The CMA noted that TGA has now taken action to bring to an end the online price advertising restrictions in question.

It stated that the Suffolk-based manufacturer is now in the process of confirming to all its retailers that they are free to advertise prices online and to decide for themselves the level of those prices. In addition, TGA is instituting a wide-ranging competition compliance and training programme across its business.

Ann Pope, senior director for antitrust enforcement at the CMA, said: “The internet is an increasingly important distribution channel and people are held back from finding the best deal if retailers are prevented from advertising their prices online.

“Businesses of all sizes need to take competition law seriously. We will withdraw immunity from small businesses, exposing them to the risk of fines, if we think it is necessary – particularly where previous warnings have been ignored.”

TGA told AMP that to date no infringement had been found and stressed that it continues to co-operate fully with the CMA’s investigation. TGA’s full statement on the matter can be read HERE.

The CMA said it is considering its “next steps” in the ongoing investigation in light of TGA taking action to bring the restrictions to an end and to comply with competition law going forward.

The CMA has history of investigating the mobility sector for competition concerns, with its predecessor body carrying out a major formal investigation into certain suspected online restrictions back in 2012.

In August 2013 it ruled that Roma Medical Aids entered into arrangements with seven UK-wide online retailers which prevented them from selling Roma-branded mobility scooters online and from advertising their prices online. It directed all the parties concerned to bring the infringing arrangements to an end and to refrain from entering into the same or similar arrangements in the future.
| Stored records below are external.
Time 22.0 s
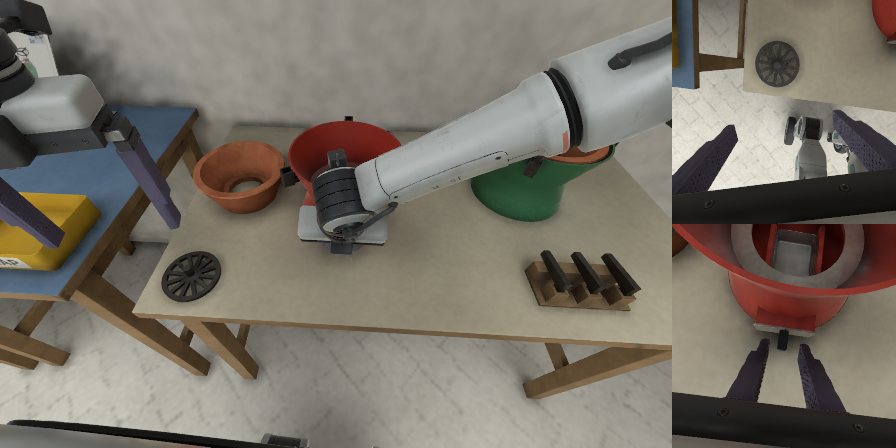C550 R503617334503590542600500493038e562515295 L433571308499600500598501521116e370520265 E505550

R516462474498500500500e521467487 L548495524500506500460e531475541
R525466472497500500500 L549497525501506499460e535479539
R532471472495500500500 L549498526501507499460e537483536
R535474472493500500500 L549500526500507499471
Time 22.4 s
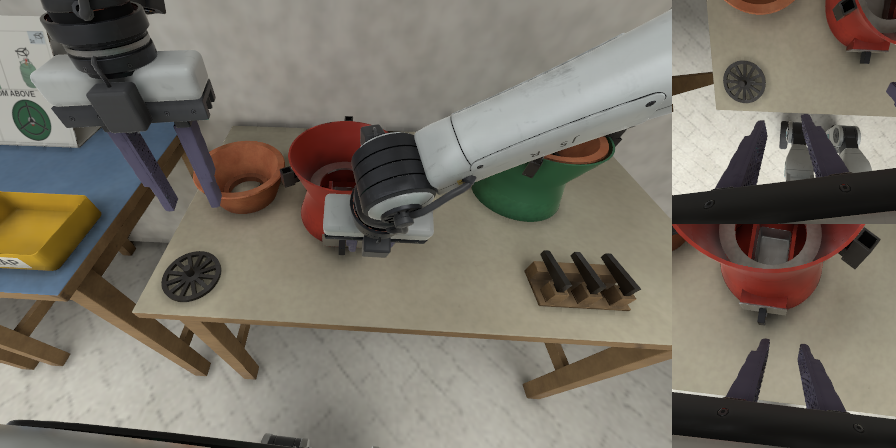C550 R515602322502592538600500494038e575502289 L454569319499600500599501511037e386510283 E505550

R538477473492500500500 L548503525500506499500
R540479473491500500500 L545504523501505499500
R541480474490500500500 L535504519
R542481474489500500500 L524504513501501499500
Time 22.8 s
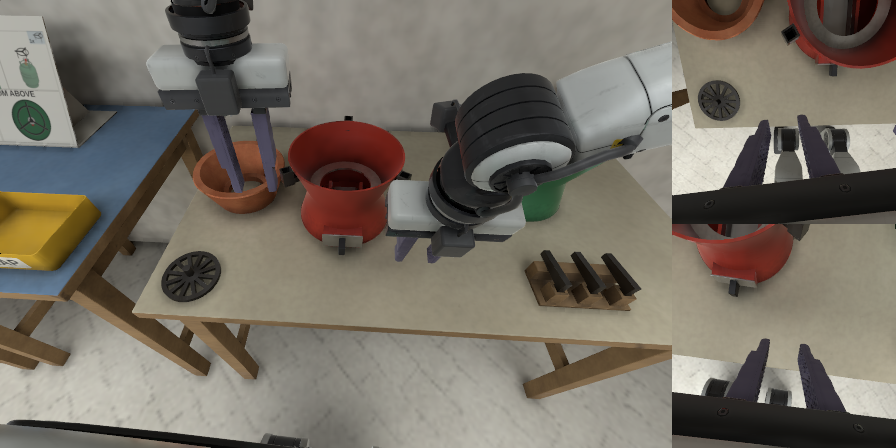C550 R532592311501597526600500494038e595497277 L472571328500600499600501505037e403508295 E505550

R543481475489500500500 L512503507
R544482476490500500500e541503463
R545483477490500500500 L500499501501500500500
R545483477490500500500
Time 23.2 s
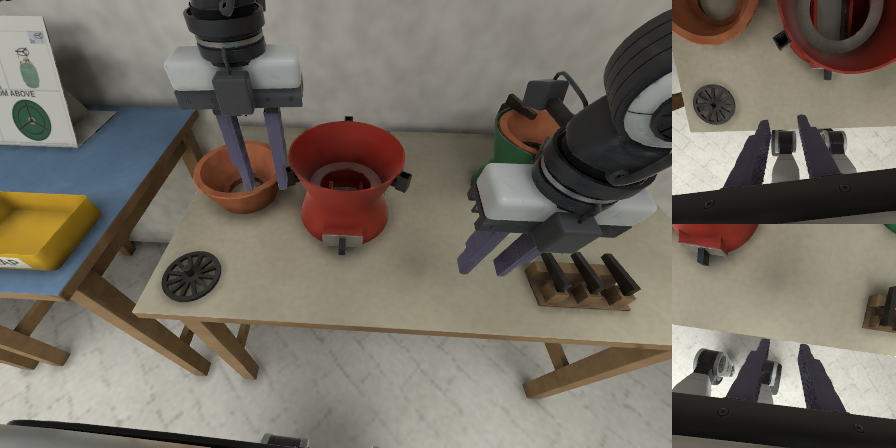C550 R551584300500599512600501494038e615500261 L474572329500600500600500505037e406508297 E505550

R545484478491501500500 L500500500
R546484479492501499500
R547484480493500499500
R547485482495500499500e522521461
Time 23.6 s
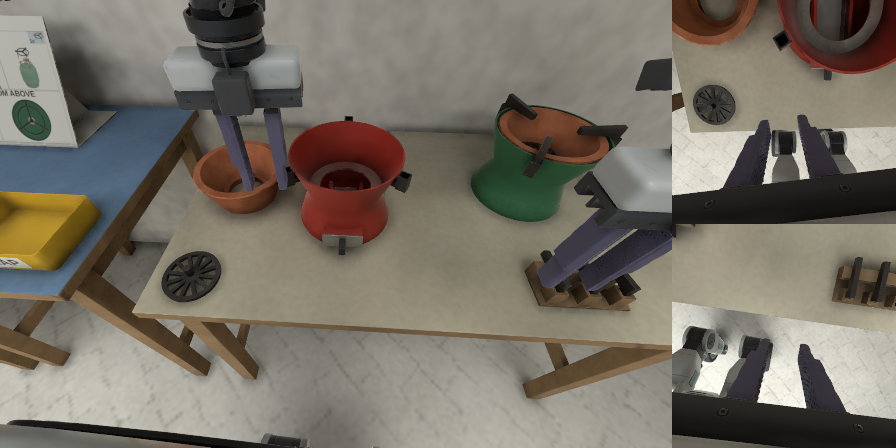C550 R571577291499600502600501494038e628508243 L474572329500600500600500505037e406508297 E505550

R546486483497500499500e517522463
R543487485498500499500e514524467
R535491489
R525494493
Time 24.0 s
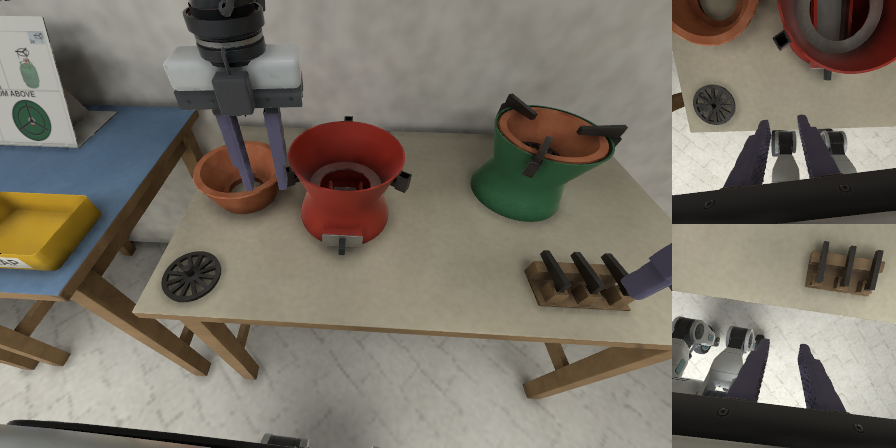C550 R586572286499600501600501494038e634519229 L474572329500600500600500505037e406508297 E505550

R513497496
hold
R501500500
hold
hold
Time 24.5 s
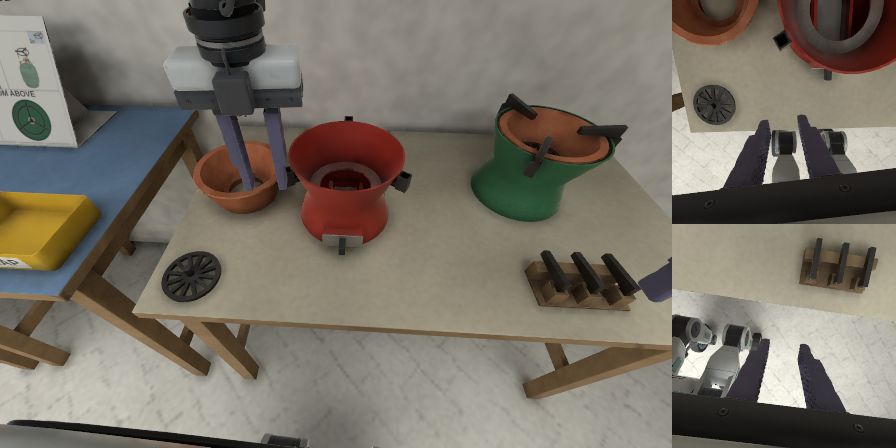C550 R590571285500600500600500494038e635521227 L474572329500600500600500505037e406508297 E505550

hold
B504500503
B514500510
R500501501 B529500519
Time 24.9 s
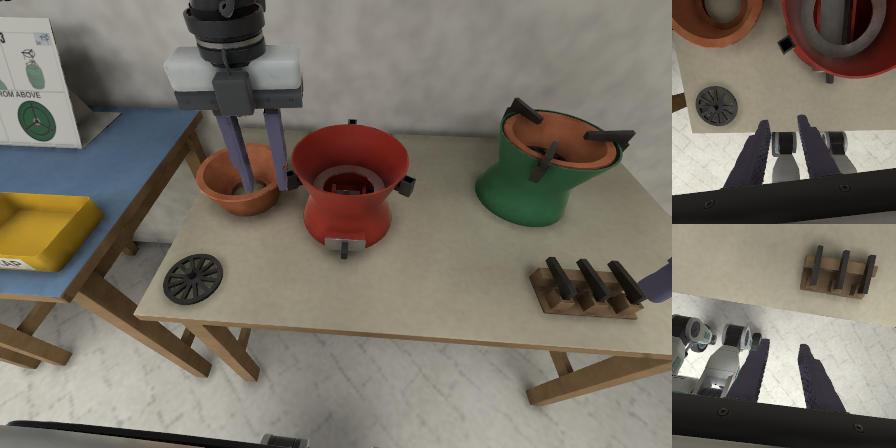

In March 2014, the OFT announced that Pride Mobility Products and some of its retailers had infringed competition law regarding the sale of mobility scooters. Its investigations found that over various periods relating to different retailers between 2010 and 2012, Bicester- based Pride entered into arrangements with eight of its UK-wide online retailers which prevented them from advertising online prices below Pride’s Recommended Retail Price (RRP) for certain models of mobility scooter.

Again, the OFT ordered the parties to bring the arrangements to an end, where this had not already happened, and to refrain from entering into the same or similar arrangements in the future.